Portanto, esse texto polêmico tem profunda relação com o romance de Teófilo,
pois dá nome há alguns personagens estampadas na história. Os engrossadores de Nogueira
Accioly, segundo o autor, não tiveram nenhuma estima verdadeira, apenas buscavam o “cofre
da graça (1912. p. 21).
Teófilo foi bastante impetuoso de acusar publicamente um advogado de não ter
“valor jurídico” (1924, p. 117), de ser um bajulador do governo e de possuir uma retórica
vazia e sem provas (idem, p. 119).
Como desafeto, o médico Meton de Alencar, diretor de Higiene do Estado, no
período da Oligarquia Acciolyna, destaca-se na missão por mais de vinte anos de
deslegitimar a campanha de vacinação de Rodolfo Teófilo.
Em meados de 1920, indignado pelas críticas do escritor, ele tentou publicar nos
jornais Correio do Ceará e ao Diário do Ceará, artigos acusatórios, mas foram recusados.
Diante da negativa, faz-se publicar o livro O Sr. Rodolfo Teófilo e sua Obra - Estudo Crítico,
de 128 páginas,
Provocado, em dias do mês de novembro de 1920, por um escrito do sr. Rodolfo
Teófilo intitulado – A varíola, - vim a público com o artigo que linhas a baixo se lê e
em que assumi o compromisso de analisar a sua obra pelo prisma da verdade,
mostrando seus erros, o seu desamor à verdade, o seu apego às pornografias e a sua
inconsciência no próprio exercício profissional [...] no sempre firme e invejável
propósito de dizer bem de si e mal dos outros, engenhoso processo com que há
conseguido alicerçar-se fama de escritor, de benemérito e... quiçá de sábio.
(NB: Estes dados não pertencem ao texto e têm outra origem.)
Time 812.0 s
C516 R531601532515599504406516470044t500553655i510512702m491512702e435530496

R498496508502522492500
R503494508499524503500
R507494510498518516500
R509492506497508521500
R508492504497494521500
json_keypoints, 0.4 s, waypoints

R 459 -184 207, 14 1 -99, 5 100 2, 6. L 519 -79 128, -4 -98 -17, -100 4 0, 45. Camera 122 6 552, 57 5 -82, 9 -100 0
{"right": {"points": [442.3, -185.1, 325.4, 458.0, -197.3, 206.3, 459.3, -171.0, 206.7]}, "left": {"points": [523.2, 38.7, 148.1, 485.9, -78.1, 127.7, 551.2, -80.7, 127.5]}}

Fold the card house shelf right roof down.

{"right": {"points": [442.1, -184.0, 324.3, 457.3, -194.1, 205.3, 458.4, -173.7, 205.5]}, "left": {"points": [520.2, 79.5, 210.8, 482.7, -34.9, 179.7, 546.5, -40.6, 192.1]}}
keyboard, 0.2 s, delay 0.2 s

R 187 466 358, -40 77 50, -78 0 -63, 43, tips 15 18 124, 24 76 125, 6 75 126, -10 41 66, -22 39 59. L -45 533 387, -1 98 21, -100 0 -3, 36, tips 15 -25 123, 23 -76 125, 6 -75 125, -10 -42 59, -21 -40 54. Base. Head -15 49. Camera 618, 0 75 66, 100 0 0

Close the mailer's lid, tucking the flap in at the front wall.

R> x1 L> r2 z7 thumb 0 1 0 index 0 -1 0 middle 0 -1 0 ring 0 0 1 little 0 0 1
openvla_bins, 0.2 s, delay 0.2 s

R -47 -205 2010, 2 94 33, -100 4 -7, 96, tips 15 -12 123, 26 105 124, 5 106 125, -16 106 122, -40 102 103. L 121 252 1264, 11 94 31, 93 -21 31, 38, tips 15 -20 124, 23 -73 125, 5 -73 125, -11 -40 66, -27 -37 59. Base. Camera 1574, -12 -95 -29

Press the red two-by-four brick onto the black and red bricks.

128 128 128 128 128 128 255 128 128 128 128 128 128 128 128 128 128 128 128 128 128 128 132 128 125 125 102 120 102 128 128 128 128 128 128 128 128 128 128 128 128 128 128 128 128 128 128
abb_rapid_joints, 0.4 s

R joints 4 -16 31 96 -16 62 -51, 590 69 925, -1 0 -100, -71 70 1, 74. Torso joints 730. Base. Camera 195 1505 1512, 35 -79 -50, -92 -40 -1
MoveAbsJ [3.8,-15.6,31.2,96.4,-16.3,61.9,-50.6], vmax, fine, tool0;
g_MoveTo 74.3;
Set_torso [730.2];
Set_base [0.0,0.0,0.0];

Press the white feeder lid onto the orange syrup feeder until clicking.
Diz mal
dos outros, e, por não perder o costume, reedita, contra mim, uma das suas muitas
provocações (ALENCAR, 1923, p. 3).
É constante a acusação das ações de Teófilo com o fim de obter ‘glória’ e para
desqualificá-lo, assim como fizera Adolfo Caminha, tenta reduzir seu valor literário citando
suas atividades profissionais, com um tom bastante sarcástico
É que para o Sr. Rodolfo Teófilo só há nesta terra um romancista que é ele próprio,
um cientista que é ainda ele próprio, quando vacina de cócoras pelas areias no morro
do Moinho e quando fabrica os seus xaropes e suas laranjinhas e vinhos de caju,
com e sem álcool: só há um benemérito que, finalmente é ele próprio, por todas
essas coisas e mais algumas. [...] Nas páginas precedentes [...] sem preocupações
literárias, cremos que fica o Sr. Rodolfo Teófilo reduzido às suas justas proporções
sob diversos aspectos com que se pretende impor a admiração e a gratidão do povo
cearense ( 1923, p. 128).
Para embasar o descrédito literário de seu alvo, Meton utiliza-se como argumento,
as palavras de autoridade de dois críticos que desapreciaram a obra de Teófilo: Osório Duque
Estrada “distinto e notável jornalista carioca” (idem, p.12) e Adolfo Caminha ‘primoroso
crítico’ (idem, p. 15). Ele usa 5 páginas de citações das Cartas literárias, de Caminha e da
crítica de Osório Duque Estrada, para embasar a sua opinião.
303
O texto de Meton, por mais que afirme que pretenda estudar a “personalidade
literária” de Teófilo, não pode ser configurada como uma crítica justa. Aqui não fazemos o
papel advogado do autor d’A fome, porque o texto de Meton é altamente parcial, eivado de
ataques pessoais.
Após diversas citações, cujos “críticos de reconhecido mérito negam engenho e
arte para um tal mister” (id. p. 17), ele apela ao leitor que julgue o valor literário do escritor,
porque mesmo a “crítica sincera, desapaixonada e justa de Adolfo Caminha, naquele tempo, e
a de Duque Estrada, ultimamente, não conseguiram calar no espírito do irrequieto
escrivinhador de coisas inúteis” (id. p. 19). Como já analisamos, páginas atrás, como
considerar a crítica de Caminha “desapaixonada” em torno de Teófilo? E Duque Estrada, que
afirmou que leu apenas um capítulo de Libertação do Ceará para escrever um texto
depreciativo sobre ele?
Sobre o merecimento literário de Rodolfo Teófilo, para confirmar o juízo de que o
escritor possui uma linguagem simplória, incorreta e o “natural pendor para fantasias e contos
inverídicos” (id. p. 20) traz 24 páginas de trechos de O Paroara182, para mostrar ao leitor, os
possíveis erros de escrita, sinais crassos de ‘asneiras’.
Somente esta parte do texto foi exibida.